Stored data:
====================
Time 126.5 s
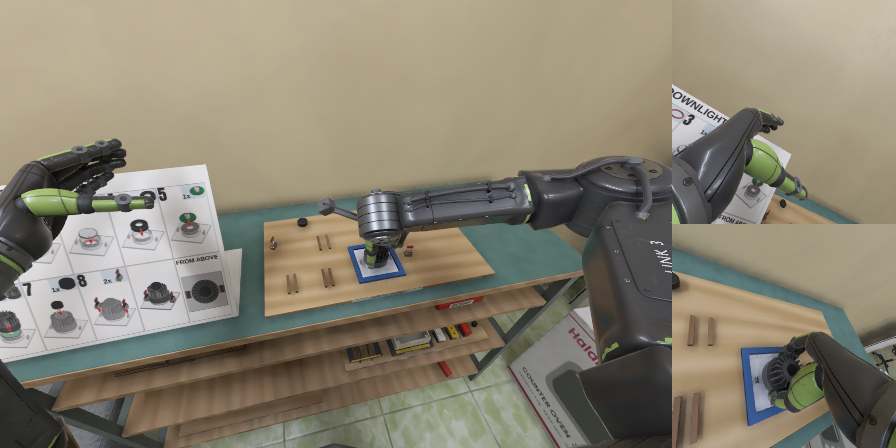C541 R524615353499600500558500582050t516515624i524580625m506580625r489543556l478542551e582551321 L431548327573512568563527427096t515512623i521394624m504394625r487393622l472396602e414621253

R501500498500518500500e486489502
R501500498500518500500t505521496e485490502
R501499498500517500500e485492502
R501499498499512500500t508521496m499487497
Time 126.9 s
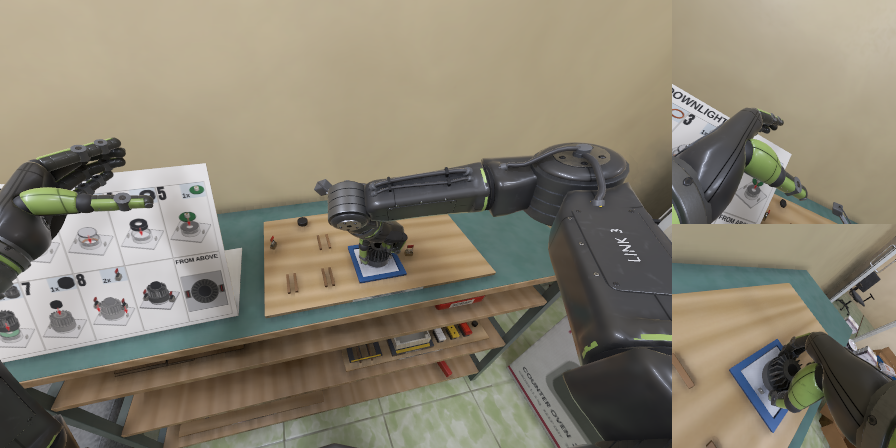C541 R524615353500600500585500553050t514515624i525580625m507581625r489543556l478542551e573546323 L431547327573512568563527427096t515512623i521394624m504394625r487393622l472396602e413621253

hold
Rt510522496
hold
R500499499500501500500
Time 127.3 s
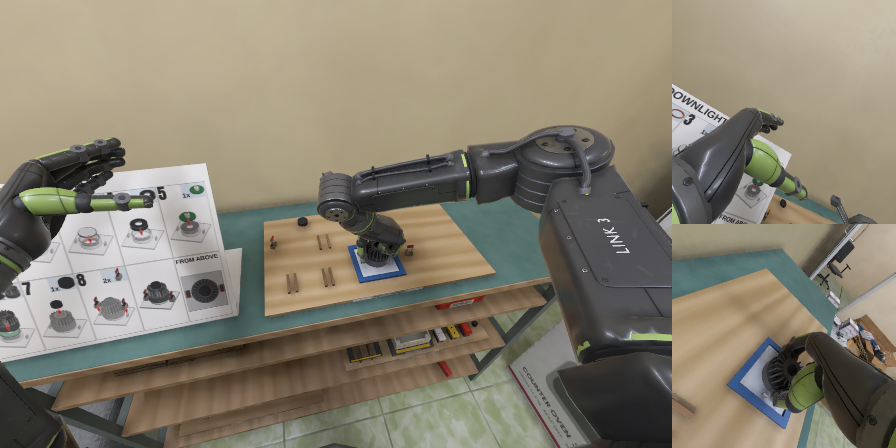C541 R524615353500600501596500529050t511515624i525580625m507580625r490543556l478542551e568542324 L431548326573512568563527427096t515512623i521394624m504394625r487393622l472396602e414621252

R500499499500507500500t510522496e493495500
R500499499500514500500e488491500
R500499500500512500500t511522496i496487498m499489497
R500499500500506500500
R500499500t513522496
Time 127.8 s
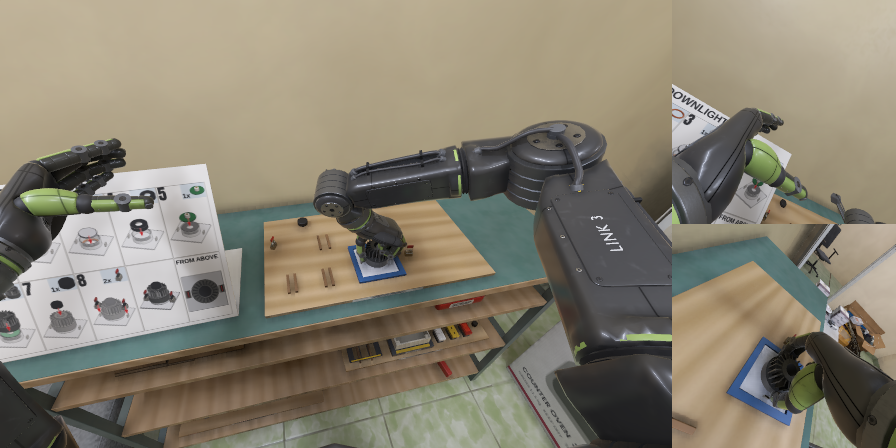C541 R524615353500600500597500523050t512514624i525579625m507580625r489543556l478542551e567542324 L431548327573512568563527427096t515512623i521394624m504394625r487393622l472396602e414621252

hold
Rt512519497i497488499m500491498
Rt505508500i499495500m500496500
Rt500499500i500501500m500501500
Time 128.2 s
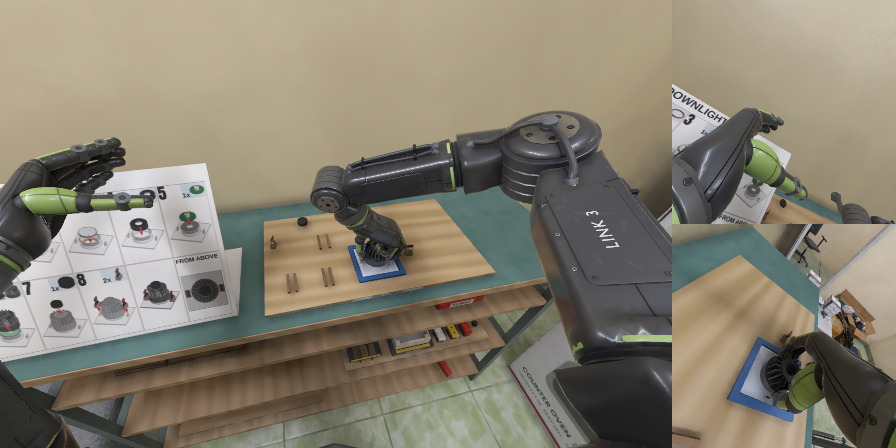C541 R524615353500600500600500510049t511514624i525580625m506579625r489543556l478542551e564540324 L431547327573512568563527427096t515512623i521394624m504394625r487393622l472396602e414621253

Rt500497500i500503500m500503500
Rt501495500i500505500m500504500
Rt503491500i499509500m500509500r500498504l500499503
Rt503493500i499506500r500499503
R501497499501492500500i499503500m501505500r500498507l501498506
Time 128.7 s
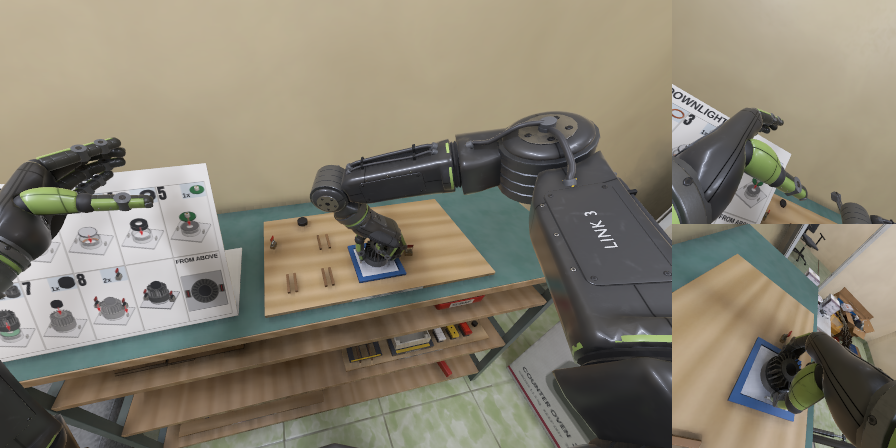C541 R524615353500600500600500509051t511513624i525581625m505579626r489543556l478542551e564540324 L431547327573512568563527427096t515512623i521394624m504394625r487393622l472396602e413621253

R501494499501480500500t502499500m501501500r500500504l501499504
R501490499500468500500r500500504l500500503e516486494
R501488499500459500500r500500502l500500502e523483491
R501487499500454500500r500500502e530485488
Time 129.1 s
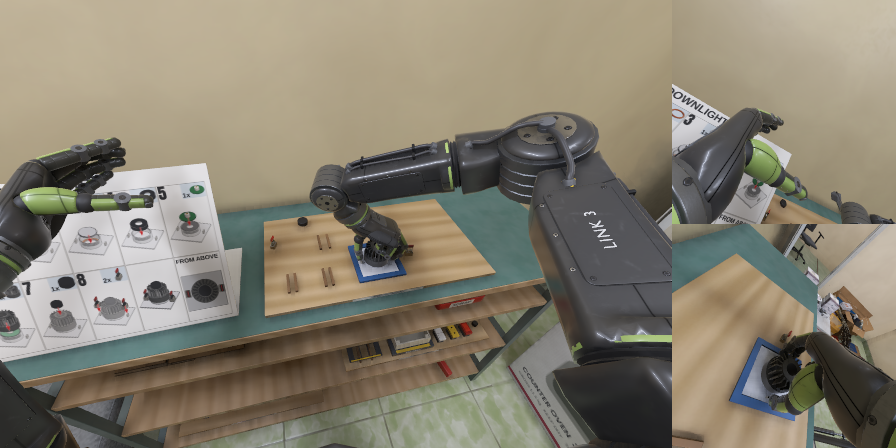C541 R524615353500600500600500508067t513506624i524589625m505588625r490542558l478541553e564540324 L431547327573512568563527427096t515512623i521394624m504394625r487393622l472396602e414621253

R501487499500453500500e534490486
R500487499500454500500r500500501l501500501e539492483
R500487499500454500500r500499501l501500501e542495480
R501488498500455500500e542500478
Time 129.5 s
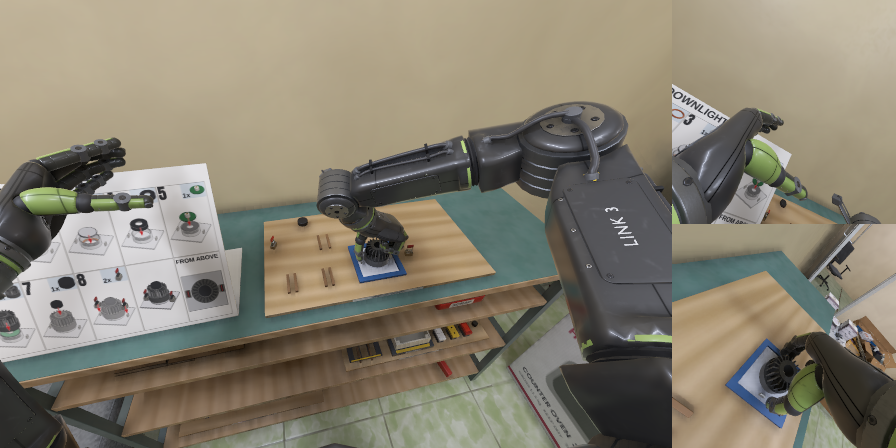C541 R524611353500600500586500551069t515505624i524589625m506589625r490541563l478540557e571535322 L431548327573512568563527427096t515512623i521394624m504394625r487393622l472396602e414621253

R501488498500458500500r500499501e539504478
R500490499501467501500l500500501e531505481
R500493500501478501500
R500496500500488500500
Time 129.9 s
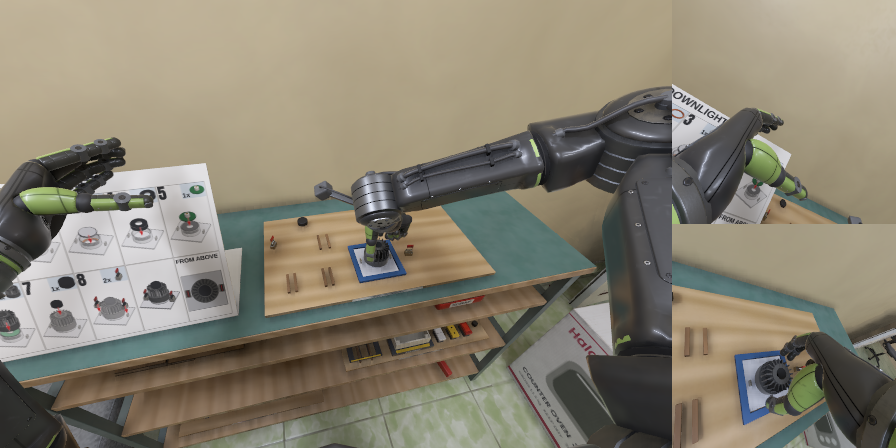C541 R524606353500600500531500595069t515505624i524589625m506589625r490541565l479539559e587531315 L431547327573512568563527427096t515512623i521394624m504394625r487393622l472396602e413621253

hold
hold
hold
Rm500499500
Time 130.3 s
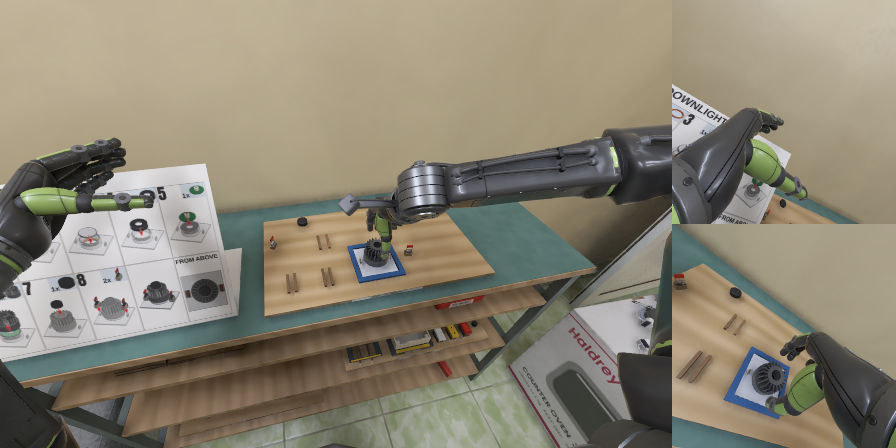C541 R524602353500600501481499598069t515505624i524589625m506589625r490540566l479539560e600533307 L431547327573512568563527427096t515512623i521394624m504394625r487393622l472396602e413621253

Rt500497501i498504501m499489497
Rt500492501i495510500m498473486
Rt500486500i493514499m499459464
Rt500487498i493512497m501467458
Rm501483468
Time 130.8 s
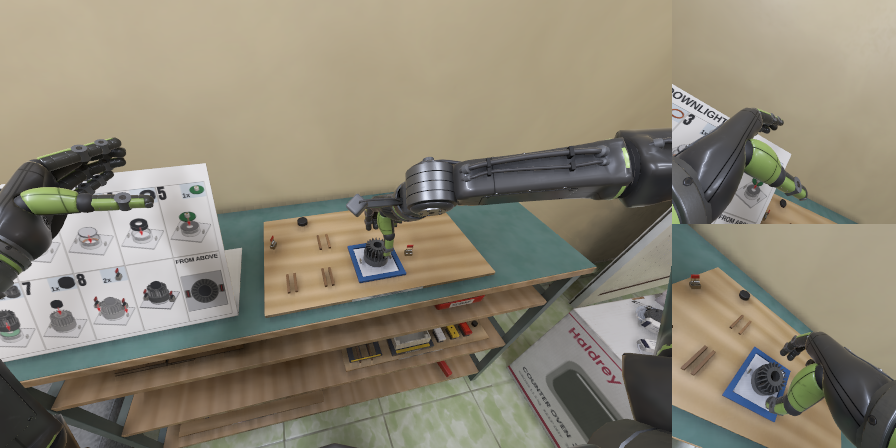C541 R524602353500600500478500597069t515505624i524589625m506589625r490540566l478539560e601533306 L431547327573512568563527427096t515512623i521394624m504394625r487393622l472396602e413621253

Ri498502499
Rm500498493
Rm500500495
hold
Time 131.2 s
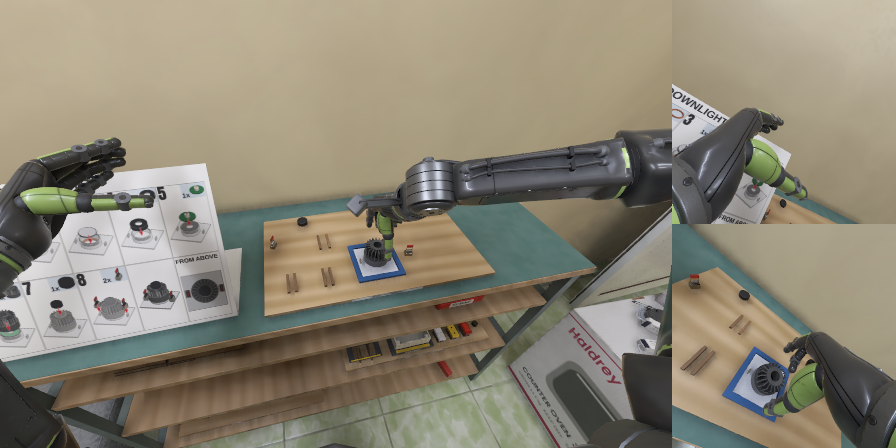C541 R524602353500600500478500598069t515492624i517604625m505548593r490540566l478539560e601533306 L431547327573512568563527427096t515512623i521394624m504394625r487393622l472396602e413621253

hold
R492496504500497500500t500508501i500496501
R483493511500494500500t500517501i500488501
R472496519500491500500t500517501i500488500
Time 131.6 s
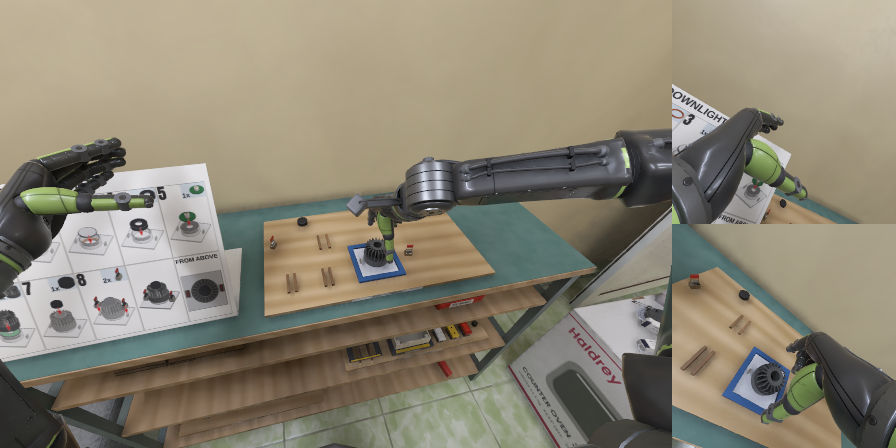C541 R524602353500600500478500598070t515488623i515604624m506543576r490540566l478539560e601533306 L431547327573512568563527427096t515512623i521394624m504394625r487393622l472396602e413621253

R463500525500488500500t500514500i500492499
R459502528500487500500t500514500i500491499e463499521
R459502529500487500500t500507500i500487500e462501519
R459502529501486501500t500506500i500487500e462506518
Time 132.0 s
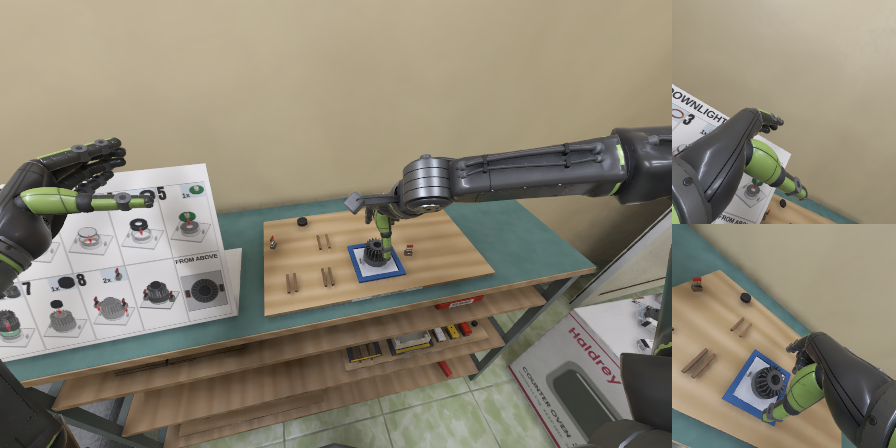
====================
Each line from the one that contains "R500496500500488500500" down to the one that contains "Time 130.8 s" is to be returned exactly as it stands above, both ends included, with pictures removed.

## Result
R500496500500488500500
Time 129.9 s
C541 R524606353500600500531500595069t515505624i524589625m506589625r490541565l479539559e587531315 L431547327573512568563527427096t515512623i521394624m504394625r487393622l472396602e413621253

hold
hold
hold
Rm500499500
Time 130.3 s
C541 R524602353500600501481499598069t515505624i524589625m506589625r490540566l479539560e600533307 L431547327573512568563527427096t515512623i521394624m504394625r487393622l472396602e413621253

Rt500497501i498504501m499489497
Rt500492501i495510500m498473486
Rt500486500i493514499m499459464
Rt500487498i493512497m501467458
Rm501483468
Time 130.8 s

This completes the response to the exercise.